Through their fear, confusion, ignorance about eating disorders, and love for me, they became—in a sense—my adversaries. I fought for control, and they fought for my health. It turned my body into a battlefield, me into the poster child for all our family’s problems. They were trying so hard to fix me, and I resented them for it. We managed to repair our relationship when I was in college, but in the fall of 2015, my eating disorder spiraled out of control again and they forced me into residential treatment. For seven weeks, I was an unwilling participant in all the required treatments, including family therapy and a surprise sneak-attack phone session with my parents, my therapist, and a psychiatrist that none of us appreciated.
While I was in residential treatment, my Scrabble games with my mom slowed down. We both lingered over our turns, taking longer than usual to make the next move. Normally I rush to play my turn, keeping the tab open on my screen and the notification email in my inbox to rile up my OCD and force me into action. But when I was undergoing treatment, I didn’t want to engage with my mother; I wanted her to know how furious I was with her. For years, she had blamed my disorder for our problems, the fact that we couldn’t go out and do “normal” mother/daughter things like dinners on the town, or day trips featuring leisurely lunches al fresco. She even used it as an excuse for why we didn’t go shopping together—an activity she doesn’t enjoy. So, I thought, if she was going to force me into treatment, then I’d stop doing the one thing that kept us connected. I’d make her wait.

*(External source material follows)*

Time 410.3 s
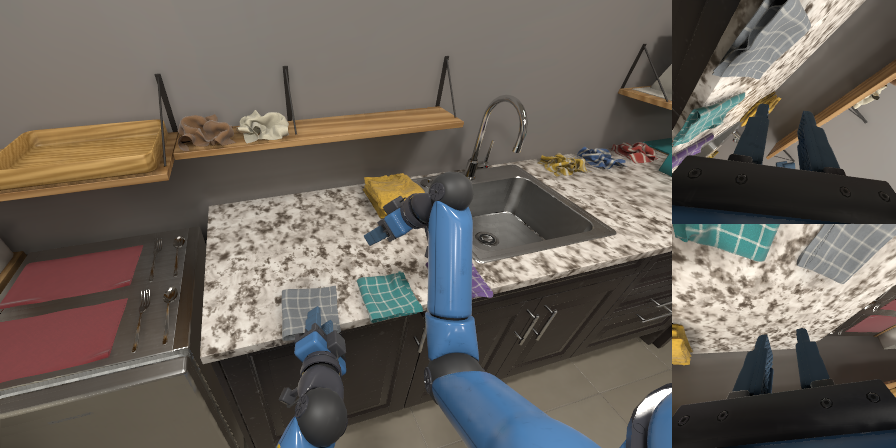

The trouble was, I couldn’t stay away for long. Scrabble has always been a simple source of pleasure for me. But when I finally gave in and took my turn, I told myself I was just doing it for the sake of the game, and not for my mother.
*
Over the years my parents have never given up on me, never lost hope. They have eased up in recent months, not out of a lack of concern, but for the sake of preserving our relationship. They have stopped bringing food when they come to visit, stopped sending emails to my doctors. Now, they worry from a distance.
I don’t tell them that I love them. It’s just not what we do. But I write tomes for thank-you notes, buy jewelry or books or pineapple corers to wish them a happy birthday, and call them every week. At least once. And, in lieu of the constant phone calls she wants to make, the emails and texts she wants to send, my mom drags one tile after another onto our Scrabble game board. I often picture her at home, pondering what word to spell, her finger swiping across her massive Android phone. When I get a new Scrabble notification, I know she’s saying hi. Waiting for me to say it back. Waiting for me to show her that I’m still okay, and still here.
Sometimes it’ll take her days to take her turn, and I’ll watch and wait for a notification email that doesn’t come. Even though I know better—she’s probably just trying to think of a good word, planning her next play—I often interpret her silence as a conscious decision to ignore me. Because I know I make her sad sometimes. After twelve years of having an eating disorder, two rounds of in-patient treatment, thousands of dollars spent on therapy and medication, I’m still not the fully healthy or happy daughter she wants me to be.
But no matter what else happens, I play my turn, and she plays hers. For a brief moment, when I see her new word, I know we’re thinking about one another. We’re in the middle of a game now—twenty-one tiles left. I’ll wait patiently for her to move her tiles, spell her next word. Tacitly tell me that she loves me. And in return, I’ll do the same.